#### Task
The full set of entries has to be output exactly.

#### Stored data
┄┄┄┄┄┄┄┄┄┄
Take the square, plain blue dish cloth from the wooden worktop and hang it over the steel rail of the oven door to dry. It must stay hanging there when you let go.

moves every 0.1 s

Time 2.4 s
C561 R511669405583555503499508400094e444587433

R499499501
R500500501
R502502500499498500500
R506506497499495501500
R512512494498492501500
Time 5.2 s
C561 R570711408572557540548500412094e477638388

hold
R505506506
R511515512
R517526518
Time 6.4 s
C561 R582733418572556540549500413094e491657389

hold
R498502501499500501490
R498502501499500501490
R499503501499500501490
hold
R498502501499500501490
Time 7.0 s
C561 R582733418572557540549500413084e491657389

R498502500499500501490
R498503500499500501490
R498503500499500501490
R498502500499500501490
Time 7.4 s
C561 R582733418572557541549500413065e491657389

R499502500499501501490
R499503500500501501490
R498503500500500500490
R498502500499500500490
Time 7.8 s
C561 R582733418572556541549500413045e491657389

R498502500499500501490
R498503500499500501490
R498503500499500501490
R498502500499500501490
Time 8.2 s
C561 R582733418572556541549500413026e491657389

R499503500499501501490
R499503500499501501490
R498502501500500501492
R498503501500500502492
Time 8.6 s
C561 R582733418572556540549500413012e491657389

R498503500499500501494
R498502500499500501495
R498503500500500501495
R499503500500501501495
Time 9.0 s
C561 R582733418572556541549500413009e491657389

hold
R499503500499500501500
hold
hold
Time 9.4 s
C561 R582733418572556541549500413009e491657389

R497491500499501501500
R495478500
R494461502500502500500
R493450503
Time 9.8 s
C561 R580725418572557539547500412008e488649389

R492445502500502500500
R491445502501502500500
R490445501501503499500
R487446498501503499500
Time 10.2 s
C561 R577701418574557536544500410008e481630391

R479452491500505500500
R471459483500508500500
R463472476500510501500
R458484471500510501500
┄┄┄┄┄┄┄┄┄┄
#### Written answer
Take the square, plain blue dish cloth from the wooden worktop and hang it over the steel rail of the oven door to dry. It must stay hanging there when you let go.

moves every 0.1 s

Time 2.4 s
C561 R511669405583555503499508400094e444587433

R499499501
R500500501
R502502500499498500500
R506506497499495501500
R512512494498492501500
Time 5.2 s
C561 R570711408572557540548500412094e477638388

hold
R505506506
R511515512
R517526518
Time 6.4 s
C561 R582733418572556540549500413094e491657389

hold
R498502501499500501490
R498502501499500501490
R499503501499500501490
hold
R498502501499500501490
Time 7.0 s
C561 R582733418572557540549500413084e491657389

R498502500499500501490
R498503500499500501490
R498503500499500501490
R498502500499500501490
Time 7.4 s
C561 R582733418572557541549500413065e491657389

R499502500499501501490
R499503500500501501490
R498503500500500500490
R498502500499500500490
Time 7.8 s
C561 R582733418572556541549500413045e491657389

R498502500499500501490
R498503500499500501490
R498503500499500501490
R498502500499500501490
Time 8.2 s
C561 R582733418572556541549500413026e491657389

R499503500499501501490
R499503500499501501490
R498502501500500501492
R498503501500500502492
Time 8.6 s
C561 R582733418572556540549500413012e491657389

R498503500499500501494
R498502500499500501495
R498503500500500501495
R499503500500501501495
Time 9.0 s
C561 R582733418572556541549500413009e491657389

hold
R499503500499500501500
hold
hold
Time 9.4 s
C561 R582733418572556541549500413009e491657389

R497491500499501501500
R495478500
R494461502500502500500
R493450503
Time 9.8 s
C561 R580725418572557539547500412008e488649389

R492445502500502500500
R491445502501502500500
R490445501501503499500
R487446498501503499500
Time 10.2 s
C561 R577701418574557536544500410008e481630391

R479452491500505500500
R471459483500508500500
R463472476500510501500
R458484471500510501500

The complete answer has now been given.